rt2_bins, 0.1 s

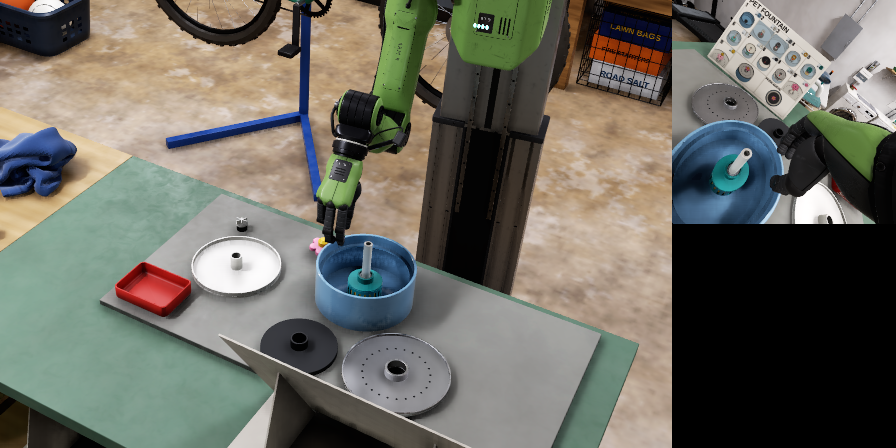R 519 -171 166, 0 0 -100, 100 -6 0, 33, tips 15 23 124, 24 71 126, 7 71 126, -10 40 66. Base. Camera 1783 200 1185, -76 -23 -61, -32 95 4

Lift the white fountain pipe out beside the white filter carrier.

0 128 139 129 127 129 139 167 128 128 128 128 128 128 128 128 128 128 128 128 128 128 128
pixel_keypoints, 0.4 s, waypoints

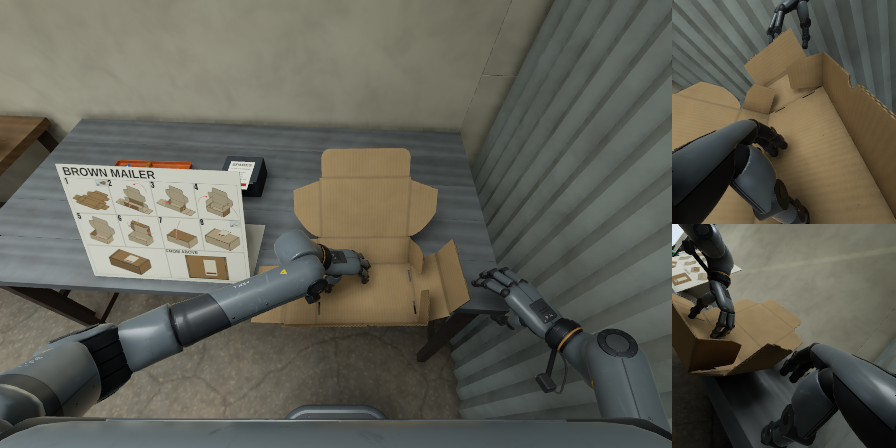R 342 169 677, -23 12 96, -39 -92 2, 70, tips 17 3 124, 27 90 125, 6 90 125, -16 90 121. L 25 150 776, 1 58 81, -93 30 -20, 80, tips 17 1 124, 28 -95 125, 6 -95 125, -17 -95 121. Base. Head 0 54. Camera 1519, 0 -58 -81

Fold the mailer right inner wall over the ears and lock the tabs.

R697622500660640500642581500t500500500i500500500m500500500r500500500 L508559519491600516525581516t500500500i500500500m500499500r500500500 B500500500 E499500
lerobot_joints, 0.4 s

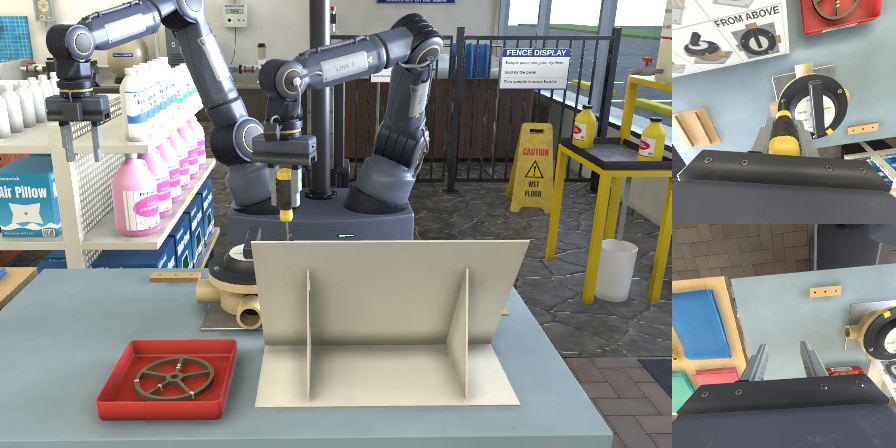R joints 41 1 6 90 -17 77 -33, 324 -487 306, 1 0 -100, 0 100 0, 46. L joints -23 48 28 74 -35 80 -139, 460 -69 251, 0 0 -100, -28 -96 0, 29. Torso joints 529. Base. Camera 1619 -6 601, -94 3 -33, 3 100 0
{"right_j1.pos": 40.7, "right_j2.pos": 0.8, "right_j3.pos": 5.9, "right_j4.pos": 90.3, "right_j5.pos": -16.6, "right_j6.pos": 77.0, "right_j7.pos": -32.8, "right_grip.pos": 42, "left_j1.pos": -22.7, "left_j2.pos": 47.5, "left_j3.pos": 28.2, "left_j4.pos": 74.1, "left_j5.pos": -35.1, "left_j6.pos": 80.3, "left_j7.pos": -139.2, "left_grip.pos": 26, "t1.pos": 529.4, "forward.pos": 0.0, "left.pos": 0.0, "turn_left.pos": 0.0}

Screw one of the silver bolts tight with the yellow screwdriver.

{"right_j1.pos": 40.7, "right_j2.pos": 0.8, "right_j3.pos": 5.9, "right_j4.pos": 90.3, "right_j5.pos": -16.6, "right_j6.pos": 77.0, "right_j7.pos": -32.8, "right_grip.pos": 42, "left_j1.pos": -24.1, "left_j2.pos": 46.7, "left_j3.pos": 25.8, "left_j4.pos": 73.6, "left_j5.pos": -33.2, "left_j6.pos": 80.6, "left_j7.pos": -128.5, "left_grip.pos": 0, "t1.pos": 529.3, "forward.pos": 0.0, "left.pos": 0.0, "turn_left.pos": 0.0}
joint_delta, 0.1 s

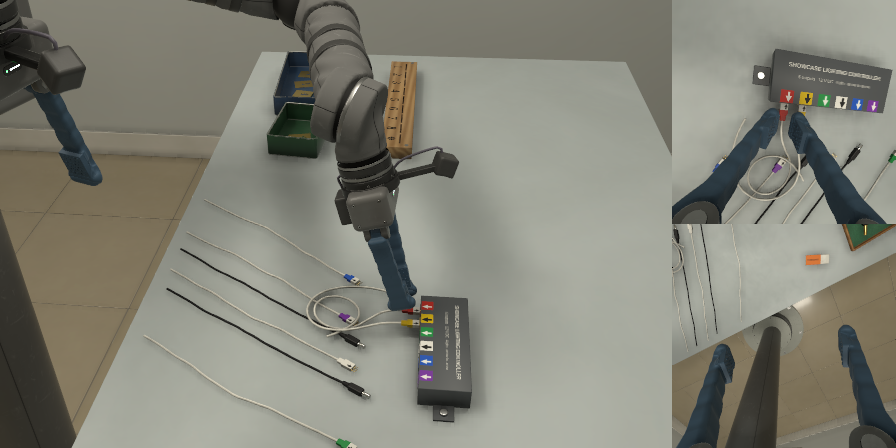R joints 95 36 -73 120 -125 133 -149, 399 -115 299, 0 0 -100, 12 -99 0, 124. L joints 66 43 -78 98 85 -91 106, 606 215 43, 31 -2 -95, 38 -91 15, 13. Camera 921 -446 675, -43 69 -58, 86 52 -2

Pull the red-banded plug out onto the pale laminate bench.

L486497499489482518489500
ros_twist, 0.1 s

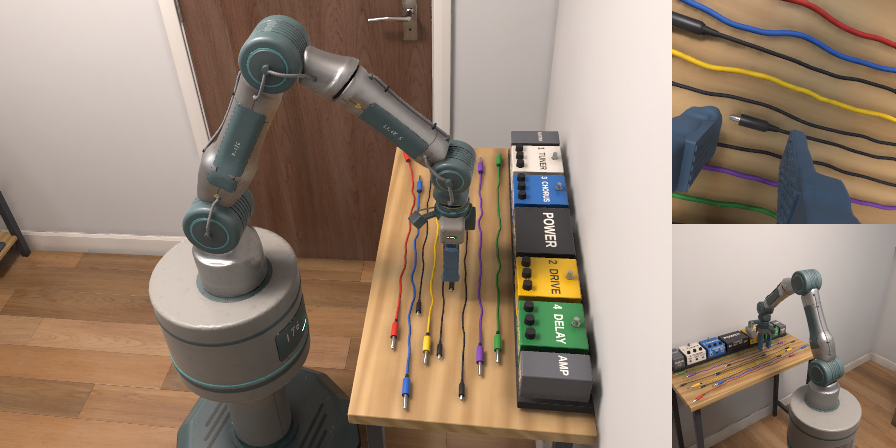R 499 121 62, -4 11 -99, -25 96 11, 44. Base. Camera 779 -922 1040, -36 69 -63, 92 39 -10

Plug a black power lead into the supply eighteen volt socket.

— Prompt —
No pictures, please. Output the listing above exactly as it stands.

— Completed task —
rt2_bins, 0.1 s

R 519 -171 166, 0 0 -100, 100 -6 0, 33, tips 15 23 124, 24 71 126, 7 71 126, -10 40 66. Base. Camera 1783 200 1185, -76 -23 -61, -32 95 4

Lift the white fountain pipe out beside the white filter carrier.

0 128 139 129 127 129 139 167 128 128 128 128 128 128 128 128 128 128 128 128 128 128 128
pixel_keypoints, 0.4 s, waypoints

R 342 169 677, -23 12 96, -39 -92 2, 70, tips 17 3 124, 27 90 125, 6 90 125, -16 90 121. L 25 150 776, 1 58 81, -93 30 -20, 80, tips 17 1 124, 28 -95 125, 6 -95 125, -17 -95 121. Base. Head 0 54. Camera 1519, 0 -58 -81

Fold the mailer right inner wall over the ears and lock the tabs.

R697622500660640500642581500t500500500i500500500m500500500r500500500 L508559519491600516525581516t500500500i500500500m500499500r500500500 B500500500 E499500
lerobot_joints, 0.4 s

R joints 41 1 6 90 -17 77 -33, 324 -487 306, 1 0 -100, 0 100 0, 46. L joints -23 48 28 74 -35 80 -139, 460 -69 251, 0 0 -100, -28 -96 0, 29. Torso joints 529. Base. Camera 1619 -6 601, -94 3 -33, 3 100 0
{"right_j1.pos": 40.7, "right_j2.pos": 0.8, "right_j3.pos": 5.9, "right_j4.pos": 90.3, "right_j5.pos": -16.6, "right_j6.pos": 77.0, "right_j7.pos": -32.8, "right_grip.pos": 42, "left_j1.pos": -22.7, "left_j2.pos": 47.5, "left_j3.pos": 28.2, "left_j4.pos": 74.1, "left_j5.pos": -35.1, "left_j6.pos": 80.3, "left_j7.pos": -139.2, "left_grip.pos": 26, "t1.pos": 529.4, "forward.pos": 0.0, "left.pos": 0.0, "turn_left.pos": 0.0}

Screw one of the silver bolts tight with the yellow screwdriver.

{"right_j1.pos": 40.7, "right_j2.pos": 0.8, "right_j3.pos": 5.9, "right_j4.pos": 90.3, "right_j5.pos": -16.6, "right_j6.pos": 77.0, "right_j7.pos": -32.8, "right_grip.pos": 42, "left_j1.pos": -24.1, "left_j2.pos": 46.7, "left_j3.pos": 25.8, "left_j4.pos": 73.6, "left_j5.pos": -33.2, "left_j6.pos": 80.6, "left_j7.pos": -128.5, "left_grip.pos": 0, "t1.pos": 529.3, "forward.pos": 0.0, "left.pos": 0.0, "turn_left.pos": 0.0}
joint_delta, 0.1 s

R joints 95 36 -73 120 -125 133 -149, 399 -115 299, 0 0 -100, 12 -99 0, 124. L joints 66 43 -78 98 85 -91 106, 606 215 43, 31 -2 -95, 38 -91 15, 13. Camera 921 -446 675, -43 69 -58, 86 52 -2

Pull the red-banded plug out onto the pale laminate bench.

L486497499489482518489500
ros_twist, 0.1 s

R 499 121 62, -4 11 -99, -25 96 11, 44. Base. Camera 779 -922 1040, -36 69 -63, 92 39 -10

Plug a black power lead into the supply eighteen volt socket.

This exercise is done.